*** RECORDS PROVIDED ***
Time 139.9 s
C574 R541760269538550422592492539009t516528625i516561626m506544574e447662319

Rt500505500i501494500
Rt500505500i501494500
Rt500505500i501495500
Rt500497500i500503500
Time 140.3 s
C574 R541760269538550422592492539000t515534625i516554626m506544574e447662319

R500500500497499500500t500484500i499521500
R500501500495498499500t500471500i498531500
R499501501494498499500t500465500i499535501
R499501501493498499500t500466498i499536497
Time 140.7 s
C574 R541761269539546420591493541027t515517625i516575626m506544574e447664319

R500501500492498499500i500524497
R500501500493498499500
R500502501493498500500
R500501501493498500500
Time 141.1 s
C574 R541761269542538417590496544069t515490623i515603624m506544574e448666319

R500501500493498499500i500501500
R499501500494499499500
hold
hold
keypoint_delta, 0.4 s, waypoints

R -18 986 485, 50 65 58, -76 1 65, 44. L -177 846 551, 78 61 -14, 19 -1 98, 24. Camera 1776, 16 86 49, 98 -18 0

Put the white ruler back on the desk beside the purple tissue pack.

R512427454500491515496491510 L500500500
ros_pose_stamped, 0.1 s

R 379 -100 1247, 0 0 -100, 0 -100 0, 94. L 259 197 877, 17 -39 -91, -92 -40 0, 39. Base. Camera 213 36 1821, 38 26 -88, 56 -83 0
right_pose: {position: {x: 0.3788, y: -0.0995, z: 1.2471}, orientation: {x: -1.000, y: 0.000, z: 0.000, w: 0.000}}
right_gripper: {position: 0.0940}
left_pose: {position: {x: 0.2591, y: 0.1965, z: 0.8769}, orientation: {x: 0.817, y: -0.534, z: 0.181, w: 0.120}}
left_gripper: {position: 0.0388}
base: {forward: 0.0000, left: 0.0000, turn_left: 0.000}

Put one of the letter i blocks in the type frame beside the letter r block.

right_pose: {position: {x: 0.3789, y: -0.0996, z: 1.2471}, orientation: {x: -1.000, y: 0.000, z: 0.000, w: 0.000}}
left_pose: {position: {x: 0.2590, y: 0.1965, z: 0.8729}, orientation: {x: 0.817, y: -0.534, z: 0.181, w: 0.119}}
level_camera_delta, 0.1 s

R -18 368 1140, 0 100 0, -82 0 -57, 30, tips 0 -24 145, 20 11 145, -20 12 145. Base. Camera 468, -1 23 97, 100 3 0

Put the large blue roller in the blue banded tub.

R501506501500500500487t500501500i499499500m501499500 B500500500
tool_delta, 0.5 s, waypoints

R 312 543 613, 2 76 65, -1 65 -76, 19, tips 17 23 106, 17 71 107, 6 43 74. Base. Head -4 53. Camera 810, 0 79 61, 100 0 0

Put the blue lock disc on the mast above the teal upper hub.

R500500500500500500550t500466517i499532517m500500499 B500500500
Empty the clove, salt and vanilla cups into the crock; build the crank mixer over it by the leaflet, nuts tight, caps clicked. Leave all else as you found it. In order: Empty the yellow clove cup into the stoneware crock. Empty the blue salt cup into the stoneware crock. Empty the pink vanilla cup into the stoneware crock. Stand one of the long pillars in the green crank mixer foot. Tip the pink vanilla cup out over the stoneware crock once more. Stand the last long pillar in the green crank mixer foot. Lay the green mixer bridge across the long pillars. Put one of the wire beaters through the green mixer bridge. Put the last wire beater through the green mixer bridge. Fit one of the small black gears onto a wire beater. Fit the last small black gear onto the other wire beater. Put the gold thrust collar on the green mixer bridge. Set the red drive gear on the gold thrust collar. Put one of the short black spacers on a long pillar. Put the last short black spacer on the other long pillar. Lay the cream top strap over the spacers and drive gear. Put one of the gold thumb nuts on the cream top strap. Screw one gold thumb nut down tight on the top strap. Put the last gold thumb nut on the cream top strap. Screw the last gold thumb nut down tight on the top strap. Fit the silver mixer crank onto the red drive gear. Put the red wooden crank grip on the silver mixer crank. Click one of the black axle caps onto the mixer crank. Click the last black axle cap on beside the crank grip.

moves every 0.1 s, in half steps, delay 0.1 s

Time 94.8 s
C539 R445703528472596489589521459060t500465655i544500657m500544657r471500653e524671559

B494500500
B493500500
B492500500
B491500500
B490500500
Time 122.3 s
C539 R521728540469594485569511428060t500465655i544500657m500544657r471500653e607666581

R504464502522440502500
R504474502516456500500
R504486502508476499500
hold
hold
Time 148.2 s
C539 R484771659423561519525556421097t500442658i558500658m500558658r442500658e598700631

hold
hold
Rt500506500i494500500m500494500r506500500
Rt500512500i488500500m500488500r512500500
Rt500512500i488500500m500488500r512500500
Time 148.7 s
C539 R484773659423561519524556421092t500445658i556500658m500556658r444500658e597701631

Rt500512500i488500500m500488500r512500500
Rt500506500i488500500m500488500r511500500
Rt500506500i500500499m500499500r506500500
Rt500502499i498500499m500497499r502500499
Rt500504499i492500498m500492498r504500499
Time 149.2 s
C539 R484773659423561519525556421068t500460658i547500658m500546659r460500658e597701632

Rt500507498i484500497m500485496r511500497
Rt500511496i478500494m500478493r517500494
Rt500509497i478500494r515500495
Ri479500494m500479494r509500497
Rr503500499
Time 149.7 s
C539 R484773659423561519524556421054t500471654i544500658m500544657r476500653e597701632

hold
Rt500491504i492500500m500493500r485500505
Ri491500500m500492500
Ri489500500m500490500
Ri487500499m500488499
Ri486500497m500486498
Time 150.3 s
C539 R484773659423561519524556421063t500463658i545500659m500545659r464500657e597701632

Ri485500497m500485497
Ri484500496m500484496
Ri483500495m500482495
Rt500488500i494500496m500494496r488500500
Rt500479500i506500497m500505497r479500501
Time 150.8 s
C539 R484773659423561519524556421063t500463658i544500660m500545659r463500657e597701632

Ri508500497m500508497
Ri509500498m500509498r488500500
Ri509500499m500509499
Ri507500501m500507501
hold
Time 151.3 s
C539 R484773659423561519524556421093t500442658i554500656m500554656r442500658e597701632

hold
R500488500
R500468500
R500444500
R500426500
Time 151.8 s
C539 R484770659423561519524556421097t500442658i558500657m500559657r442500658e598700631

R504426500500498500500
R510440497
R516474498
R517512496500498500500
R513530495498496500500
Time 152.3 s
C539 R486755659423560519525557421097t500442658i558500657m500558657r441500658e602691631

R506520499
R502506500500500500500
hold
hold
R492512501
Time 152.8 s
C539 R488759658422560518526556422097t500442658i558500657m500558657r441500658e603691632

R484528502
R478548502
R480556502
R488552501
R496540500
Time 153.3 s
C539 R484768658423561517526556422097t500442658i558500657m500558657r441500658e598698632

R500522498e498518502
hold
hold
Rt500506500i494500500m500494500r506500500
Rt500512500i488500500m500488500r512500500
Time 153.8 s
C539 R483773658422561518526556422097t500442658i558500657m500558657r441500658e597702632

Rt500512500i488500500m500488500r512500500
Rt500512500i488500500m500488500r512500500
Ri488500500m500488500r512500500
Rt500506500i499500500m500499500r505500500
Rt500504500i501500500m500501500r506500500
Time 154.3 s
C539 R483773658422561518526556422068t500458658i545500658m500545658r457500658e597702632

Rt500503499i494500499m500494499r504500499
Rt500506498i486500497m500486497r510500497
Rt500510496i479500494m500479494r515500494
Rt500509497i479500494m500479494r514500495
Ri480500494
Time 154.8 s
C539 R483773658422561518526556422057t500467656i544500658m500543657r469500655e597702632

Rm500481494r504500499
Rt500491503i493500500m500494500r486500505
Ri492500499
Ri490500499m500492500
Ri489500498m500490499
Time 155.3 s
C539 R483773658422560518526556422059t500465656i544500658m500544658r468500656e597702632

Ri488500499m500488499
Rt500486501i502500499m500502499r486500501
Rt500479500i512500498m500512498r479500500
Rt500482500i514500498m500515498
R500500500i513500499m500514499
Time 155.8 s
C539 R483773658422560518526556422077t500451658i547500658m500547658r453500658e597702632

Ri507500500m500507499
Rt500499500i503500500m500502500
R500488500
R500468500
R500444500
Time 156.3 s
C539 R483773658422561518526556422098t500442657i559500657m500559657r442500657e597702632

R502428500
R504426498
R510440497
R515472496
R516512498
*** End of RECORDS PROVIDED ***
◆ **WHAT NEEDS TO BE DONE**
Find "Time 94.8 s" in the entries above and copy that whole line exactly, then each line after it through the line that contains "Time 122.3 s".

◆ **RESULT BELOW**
Time 94.8 s
C539 R445703528472596489589521459060t500465655i544500657m500544657r471500653e524671559

B494500500
B493500500
B492500500
B491500500
B490500500
Time 122.3 s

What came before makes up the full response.